I like learning languages, even if they’re not likely to be useful to me specifically. I may not visit the country, but if the language is fun, why not enjoy picking it up? I mean, I go running even though nothing I do for money requires running. It just makes me feel better and makes my body work better. I think that’s useful. Likewise, I think learning languages is useful, even if I don’t learn very much of a given language.
But what is a good way of learning a language? What things are useful? Different people will tell you different things and offer different approaches. It is likely to vary from person to person and depending on how the person intends to use the language. For instance, some people swear by audio-based acquisition methods – learn just by listening. However, if you’re in another country, my experience is that you will need the language most for reading signs and other instructions; spoken communication is both more flexible and longer in development. And if you have a strongly visual memory, having written forms to hang the words on may be a big plus.
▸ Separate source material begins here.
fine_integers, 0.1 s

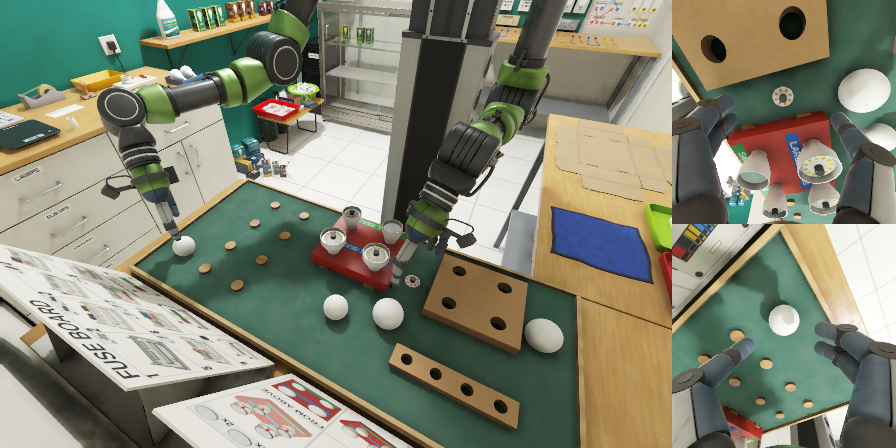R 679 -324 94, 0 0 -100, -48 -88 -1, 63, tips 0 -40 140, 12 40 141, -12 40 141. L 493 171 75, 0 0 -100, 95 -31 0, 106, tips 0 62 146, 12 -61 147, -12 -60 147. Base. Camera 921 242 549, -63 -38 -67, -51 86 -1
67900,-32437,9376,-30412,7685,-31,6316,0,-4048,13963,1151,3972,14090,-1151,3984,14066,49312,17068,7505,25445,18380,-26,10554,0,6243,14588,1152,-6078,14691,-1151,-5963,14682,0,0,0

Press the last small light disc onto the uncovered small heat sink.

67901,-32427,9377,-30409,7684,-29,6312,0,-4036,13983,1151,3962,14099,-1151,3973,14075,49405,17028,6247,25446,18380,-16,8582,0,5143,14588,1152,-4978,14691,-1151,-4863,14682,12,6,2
I have found that getting used to the sounds of the language helps a lot – listen to it in videos, music, et cetera. In fact, learning songs in the language can be very useful and memorable… but for some languages, the sung version departs notably from the spoken version. If I’m going to actually use the language in another country soon (as for instance Portuguese on my recent vacation), it is best to learn things first that I am most likely to use: buying drinks, buying tickets, finding bathrooms, getting through airports… But if I just want to learn the language for literary purposes, and to get to know the culture, well, it makes sense to learn the standard cultural literary background, doesn’t it? Or at least selected highlights? A chrestomathy?
Chrestomathy. There’s a word you won’t see often; it is unlikely to show up in a chrestomathy of English. It is pronounced with the stress on the second syllable (and with the ch said as /k/). It means, per Oxford, “A collection of choice passages from an author or authors, esp. one compiled to assist in the acquirement of a language.” It has tastes for me of chrysalis, that intermediate form leading to a butterfly, and crest, a ridge point one must pass over, and stoma, which is basically a hole or a tube, and math, although this is more about language (still, why not be a polymath too if you can be a polyglot?), and more distantly of mastery and stretch and a few less pertinent things such as matches and Chester and torch.
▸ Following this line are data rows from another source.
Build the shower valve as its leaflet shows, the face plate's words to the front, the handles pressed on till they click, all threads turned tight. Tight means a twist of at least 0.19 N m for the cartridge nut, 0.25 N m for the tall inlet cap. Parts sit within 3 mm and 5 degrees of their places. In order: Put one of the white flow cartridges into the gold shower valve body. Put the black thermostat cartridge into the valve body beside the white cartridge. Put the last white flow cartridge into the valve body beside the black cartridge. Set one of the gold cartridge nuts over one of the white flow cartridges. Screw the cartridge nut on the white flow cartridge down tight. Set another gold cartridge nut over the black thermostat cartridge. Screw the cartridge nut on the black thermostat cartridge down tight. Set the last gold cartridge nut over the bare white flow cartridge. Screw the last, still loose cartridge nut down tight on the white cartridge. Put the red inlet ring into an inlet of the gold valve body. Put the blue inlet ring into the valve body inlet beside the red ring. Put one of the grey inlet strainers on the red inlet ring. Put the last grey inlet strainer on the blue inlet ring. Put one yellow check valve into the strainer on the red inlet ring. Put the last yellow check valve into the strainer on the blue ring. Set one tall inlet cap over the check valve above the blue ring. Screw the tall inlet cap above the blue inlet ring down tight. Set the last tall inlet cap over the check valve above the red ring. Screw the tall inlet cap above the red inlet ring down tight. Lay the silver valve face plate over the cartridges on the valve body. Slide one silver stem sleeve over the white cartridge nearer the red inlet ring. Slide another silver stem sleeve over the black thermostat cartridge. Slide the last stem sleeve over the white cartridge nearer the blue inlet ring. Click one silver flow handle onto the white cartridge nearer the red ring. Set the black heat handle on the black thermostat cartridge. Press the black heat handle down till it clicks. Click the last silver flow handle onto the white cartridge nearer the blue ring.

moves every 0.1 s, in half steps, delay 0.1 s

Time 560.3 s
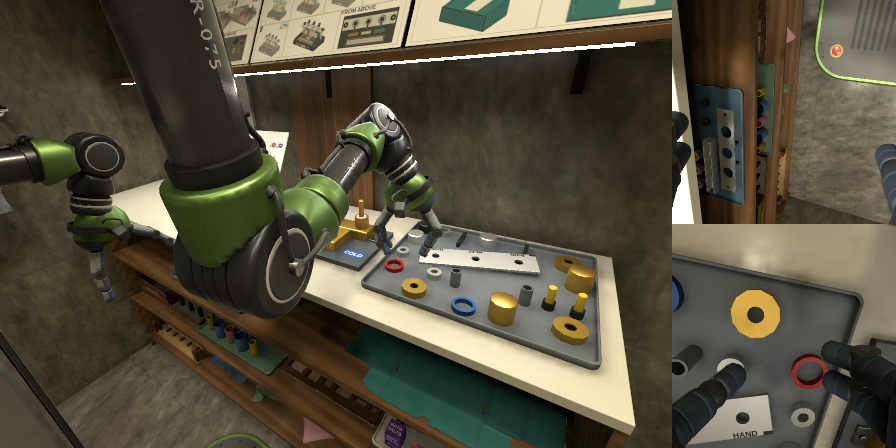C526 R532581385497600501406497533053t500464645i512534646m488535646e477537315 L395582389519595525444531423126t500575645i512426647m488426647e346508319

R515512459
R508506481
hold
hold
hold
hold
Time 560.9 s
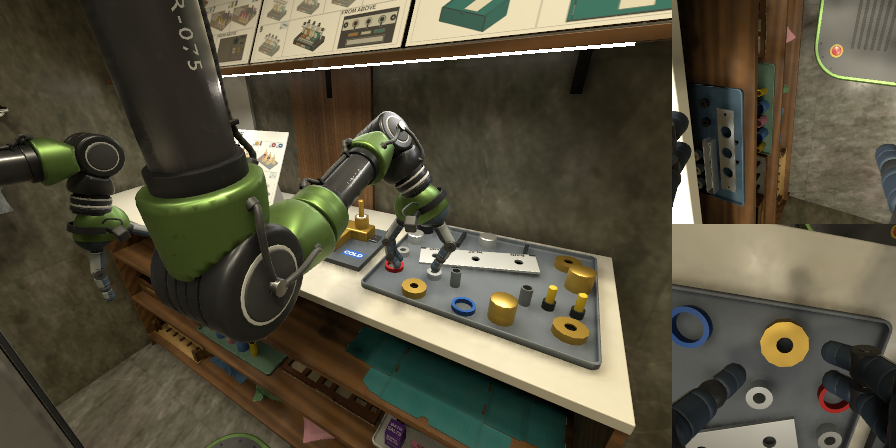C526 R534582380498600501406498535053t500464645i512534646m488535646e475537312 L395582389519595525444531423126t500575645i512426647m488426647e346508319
But it comes from χρηστός khréstos ‘useful’ and μαθεια matheia ‘learning’. There is a related word, chrestomathic, which means (again per Oxford) “devoted to the learning of useful matters.” It’s a bit presumptuous to hold choice literary passages to be the epitome of useful learning, more than songs, say, or “Excuse me, where are the washrooms?” This is a basis not in the business of life – perhaps this is a vision for thelemites, who have servants to see to such little things – but in the standard references of culture. Famous scenes from movies? Snippets of children’s books? Apparently we should think more of scenes from Shakespeare and lines by John Donne and Alexander Pope and (if there is any justice at all) Edna St. Vincent Millay. Or even a single-author chrestomathy (perhaps Hemingway for the introductory readers, Nabokov for the more advanced, and Joyce or Faulkner or Pynchon for the exceptionally odd).
Well, whatever. If I were to christen my own chrestomathy for English, my choice of passages certainly would include music (“There are places I remember…”), children’s books (“The night Max wore his wolf suit…”), movie clips (“…We’ll always have Paris…”), comic strips (“…Tyrannosaurs in F-14s!!”), and perhaps even an ad or two (“Where’s the beef?”), to go alongside “To be or not to be…” and “No man is an island…” and “A little learning is a dangerous thing…” and “I burn the candle at both ends…” (and perhaps “…yes I said yes I will Yes” and “Lolita, light of my life, fire of my loins…” and “A screaming comes across the sky…”).
Or, you know, just some paragraphs from my blog.